Showing results for 
Search instead for 
Did you mean: 

SIMD instruction not being created from IPPS

I was under the impression that calls to functions made on vector data like the functions in IPPS would get translated into SIMD instructions. My previous uses of IPP have always resulted in vTune reporting the use of SIMD instructions. However, my current use of IPP isn't resulting in SIMD instructions. The following code sample is IPP code that I replacted instead of a for-loop that originally processed the vector.

/*convert new_speech to 32s for use with IPP */
ippsConvert_16s32s(new_speech, new_speech32s, L_FRAME + L_FILT);
//16384 = 2^14 so multi by 16384 then left shift is like << 15 times
ippsLShiftC_32s(new_speech32s, 15, ipp_speech_vector1, L_FRAME+L_FILT);
ipp_speech_vector2[0] = (Ipp32s) st->mem_preemph * (Ipp32s) mu;
//speech_vector2 = new_speech[i-1]*mu for i > 0
ippsMulC_32s_Sfs(new_speech32s, (Ipp32s) mu, ipp_speech_vector2+1, L_FRAME+L_FILT-1, 0);
ippsMulC_32s_ISfs(2, ipp_speech_vector2, L_FRAME+L_FILT, 0);
//subtract speechvector2 from speechvector1 and store in sv1
ippsSub_32s_ISfs(ipp_speech_vector2, ipp_speech_vector1, L_FRAME+L_FILT, 0);
//find max absolute value
ippsMaxAbs_32s(ipp_speech_vector1, L_FRAME+L_FILT, &L_max);

I thought that all of these calls would create SIMD instructions and those use the hardware to it maximum. However, vTune is not reporting this and my application has not sped. Am I under the wrong impression about the IPP libraries? Or could I be missing something?

I am running Fedora 10 64bit with a Quad Core Q9400 running at 2.66 GHz. I used the ippGetCpuFeatures function and it returned 0x5F which means it supports MMX and SSE through 4.1. This is also the same machine that I have gotten stunning performance out of IPP and the SIMD instructiosn before.

I used to compiling with the -g, -lpthread and -i-static flags and was linking against /opt/intel/Compiler/11.1/059/ipp/em64t/sharedlib/ because I am using IPPS functions.
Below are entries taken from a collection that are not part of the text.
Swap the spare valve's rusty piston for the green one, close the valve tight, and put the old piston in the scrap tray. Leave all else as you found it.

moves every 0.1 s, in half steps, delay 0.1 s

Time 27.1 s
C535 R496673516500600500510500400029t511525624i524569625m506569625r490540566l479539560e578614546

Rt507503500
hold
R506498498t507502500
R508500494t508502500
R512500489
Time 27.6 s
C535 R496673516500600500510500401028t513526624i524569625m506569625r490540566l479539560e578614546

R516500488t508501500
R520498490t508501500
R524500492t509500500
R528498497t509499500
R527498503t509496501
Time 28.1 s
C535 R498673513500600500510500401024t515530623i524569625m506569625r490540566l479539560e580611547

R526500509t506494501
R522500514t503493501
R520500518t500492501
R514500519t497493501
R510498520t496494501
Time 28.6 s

All the functions I am using start with ipps so I assume that is the only library I need to link against. This didn't result in SIMD instructions so I looked for another way. Since I am using the intel compiler I found that I can just put the -ipp flag while using icc and it'll take care of all the library linking for me. I did that, it compiles, but vTune still isn't reporting any SIMD_INSTR_RETIRED events or samples (side note on that...what is the difference between an event and a sample in vTune?).

I would assume that instructions like ippsLShiftC_32s, ippsMulC_32s_Sfs, ippsSub_32s_ISfs shoud all generate SIMD instructions. Right?

Thanks for any help!!
0 Kudos
2 Replies
New Contributor III

I use IPP under Windows, so I hope this applies. When you use the -static flag, static versions of libraries are used correct? If this is so, then you need to call ippInit() in your application so that IPP knows which processor architecture you're running on - this is not necessary with the dynamically linked IPP. If you don't call ippInit(), the least optimized (most compatible) version of the functions will be called.



Yes, regardless of the OS, if you use the static library you must specifically initialize the library using the ippInit() function (see this article in the KBIPP Dispatcher Control Functions - ipp*Init*() functions for more info).

If you don't initialize the library dispatcher the PX slice of the library will be used, when compiling for IA-32, which does not use any SSE instructions; or, if you build for an Intel 64 (em64t) system you will get the MX library slice, which does contains some SSE2 instructions, but generally also contains on generic instructions.